To do that, modify your sakai.properties to add the xlogin section:

# Second login link (bypasses container auth)
xlogin.enabled=true
xlogin.text=Guest Login
login.use.xlogin.to.relogin=false

I have also written a CAS Perl module, which uses both CGI::Session to setup a session, and the returned CAS ticket for validation. Once you get the ticket, if you don't have a session already, one is established and that is used for any further authenticated requests. When the session times out, a new ticket is issued and this prompts a new session.

CAS.pm()
package UNE::CAS;


# simple code to hook into a CAS server via Perl
# -----------------------------------------------
#
# Steve Swinsburg, 15th April 2007.
#
# This code is based on an idea from Indiana University but modified to suit
# the University of New England's CAS requirements. I wrote this because all
# other Perl modules out there were required too many dependencies and were
# difficult to get going.
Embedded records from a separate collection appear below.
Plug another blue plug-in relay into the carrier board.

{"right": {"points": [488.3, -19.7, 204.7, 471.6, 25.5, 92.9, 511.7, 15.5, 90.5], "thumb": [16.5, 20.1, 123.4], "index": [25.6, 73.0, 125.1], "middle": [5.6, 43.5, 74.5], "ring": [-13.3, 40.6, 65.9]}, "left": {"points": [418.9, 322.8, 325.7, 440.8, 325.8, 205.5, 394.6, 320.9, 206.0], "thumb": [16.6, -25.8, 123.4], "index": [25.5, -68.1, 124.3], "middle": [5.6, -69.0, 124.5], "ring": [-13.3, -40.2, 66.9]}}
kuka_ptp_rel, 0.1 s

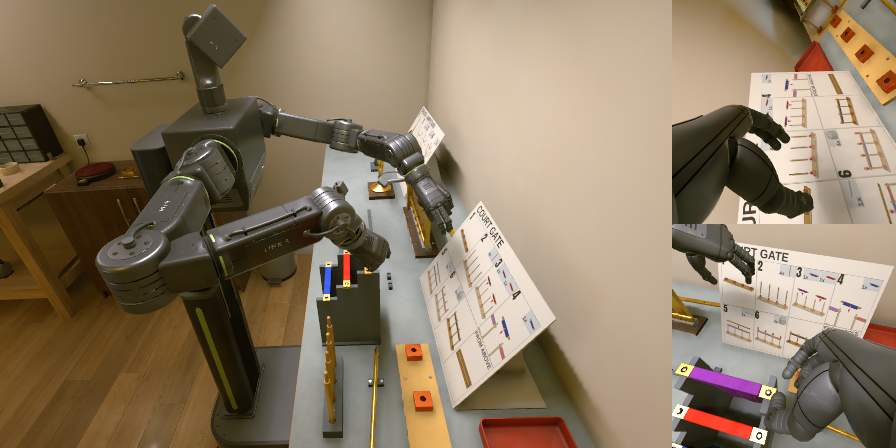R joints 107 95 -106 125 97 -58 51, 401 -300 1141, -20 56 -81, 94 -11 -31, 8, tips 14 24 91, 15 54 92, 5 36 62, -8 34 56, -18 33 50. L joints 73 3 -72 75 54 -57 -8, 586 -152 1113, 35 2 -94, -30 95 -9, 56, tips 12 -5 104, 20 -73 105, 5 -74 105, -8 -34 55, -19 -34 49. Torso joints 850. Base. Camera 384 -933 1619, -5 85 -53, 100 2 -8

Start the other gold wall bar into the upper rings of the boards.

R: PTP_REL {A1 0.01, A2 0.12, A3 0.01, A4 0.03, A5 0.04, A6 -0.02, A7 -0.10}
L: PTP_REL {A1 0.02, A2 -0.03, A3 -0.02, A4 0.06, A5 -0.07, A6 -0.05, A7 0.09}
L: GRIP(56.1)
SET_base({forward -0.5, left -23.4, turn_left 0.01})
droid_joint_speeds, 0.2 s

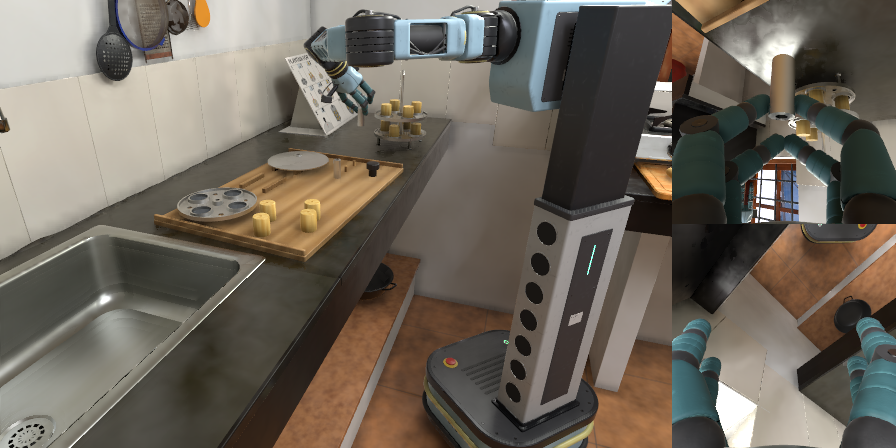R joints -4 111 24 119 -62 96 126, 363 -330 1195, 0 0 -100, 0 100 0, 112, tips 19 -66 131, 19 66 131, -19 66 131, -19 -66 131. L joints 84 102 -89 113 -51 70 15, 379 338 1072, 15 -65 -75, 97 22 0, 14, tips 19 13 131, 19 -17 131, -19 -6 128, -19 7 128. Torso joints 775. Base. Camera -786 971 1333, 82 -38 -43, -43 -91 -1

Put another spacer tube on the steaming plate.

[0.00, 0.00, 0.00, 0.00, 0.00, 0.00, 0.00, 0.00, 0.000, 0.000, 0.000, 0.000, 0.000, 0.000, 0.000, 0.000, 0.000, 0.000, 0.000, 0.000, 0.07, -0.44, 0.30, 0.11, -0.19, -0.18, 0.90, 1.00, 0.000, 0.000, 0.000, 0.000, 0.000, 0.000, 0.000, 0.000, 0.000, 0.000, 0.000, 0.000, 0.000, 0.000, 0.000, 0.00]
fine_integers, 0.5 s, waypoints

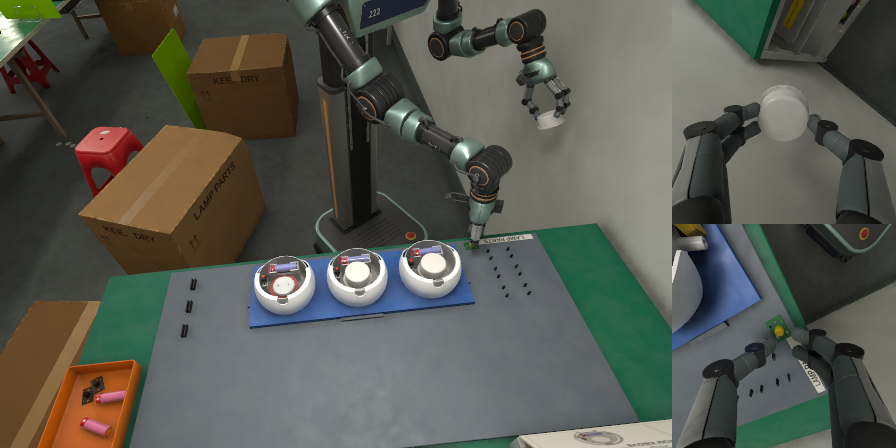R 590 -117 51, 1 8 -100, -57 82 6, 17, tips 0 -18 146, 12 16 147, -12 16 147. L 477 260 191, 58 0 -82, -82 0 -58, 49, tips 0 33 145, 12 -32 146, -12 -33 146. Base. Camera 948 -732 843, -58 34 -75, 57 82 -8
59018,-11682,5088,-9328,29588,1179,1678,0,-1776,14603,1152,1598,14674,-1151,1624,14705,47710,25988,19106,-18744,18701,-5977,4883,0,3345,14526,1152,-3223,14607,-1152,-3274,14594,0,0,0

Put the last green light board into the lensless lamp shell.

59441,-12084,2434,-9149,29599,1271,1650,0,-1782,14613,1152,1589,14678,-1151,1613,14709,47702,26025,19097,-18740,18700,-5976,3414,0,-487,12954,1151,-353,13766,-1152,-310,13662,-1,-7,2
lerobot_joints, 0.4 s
Hopefully this should do the trick.
#
# The function accepts 4 parameters
# - $cas_login which is the URL of the CAS login
# - $cas_validate which is the URL of the CAS ticket validator
# - $cas_service which is the URL of the app that is being CASified
# - $cas_ticket which is the ticket string if its already set
#
# If successfully authenticated it will return the authenticated username.
# If authentication fails, it returns 'AUTHENTICATION_FAILED'.
# If it needs to authenticate, then it returns 'AUTHENTICATION_REQUIRED'.


use LWP::UserAgent;

sub getAuthenticatedUsername {

	#sent to this function by the app that called it
	local($cas_login, $cas_validate, $cas_service, $cas_ticket) = @_;

	# User Agent object to handle HTTP requests
	my $ua = new LWP::UserAgent;

	# Check if we have a CAS ticket and if its of a valid form
	if (defined($cas_ticket) && $cas_ticket =~ m/^ST-\d+-[A-Za-z0-9]+$/){

		# Validate the ticket
		my $req = new HTTP::Request('GET', "$cas_validate?service=$cas_service&ticket=$cas_ticket");
		my $res = $ua->request($req);
		my $validate_reply = $res->content;

		# The validation reply is a fragment of XML like this:
		# FAILED
		#<cas:serviceResponse xmlns:cas='http://www.yale.edu/tp/cas'>
		#	<cas:authenticationFailure code='INVALID_TICKET'>
		#		ticket 'ST-24355-7s6GVyTgNM8Pt7PnoSgc' not recognized
		#	</cas:authenticationFailure>
		#</cas:serviceResponse>
		# SUCCESS
		#<cas:serviceResponse xmlns:cas='http://www.yale.edu/tp/cas'>
		#	<cas:authenticationSuccess>
		#		<cas:user>sswinsb2</cas:user>
		#	</cas:authenticationSuccess>
		#</cas:serviceResponse>

		# Therefore we can check for a matching string to see if it was successful and get the username from the XML fragment
		if ($validate_reply =~ /(<cas:user>)\w+(<\/cas:user>)/) {
			$cas_username = $&;
			$cas_username =~ s/(<\/?\w+:\w+>)//g;
			return $cas_username;
		} else {
			return 'AUTHENTICATION_FAILED';
		}
	} else {
		return 'AUTHENTICATION_REQUIRED';
	}

}

return 1;

There are probably issues with this code but it seems to be running fine! Like I said above, you need to make sure your CAS server is returning usernames wrapped in XML the same way as above, or modify the code to suit. Feedback appreciated.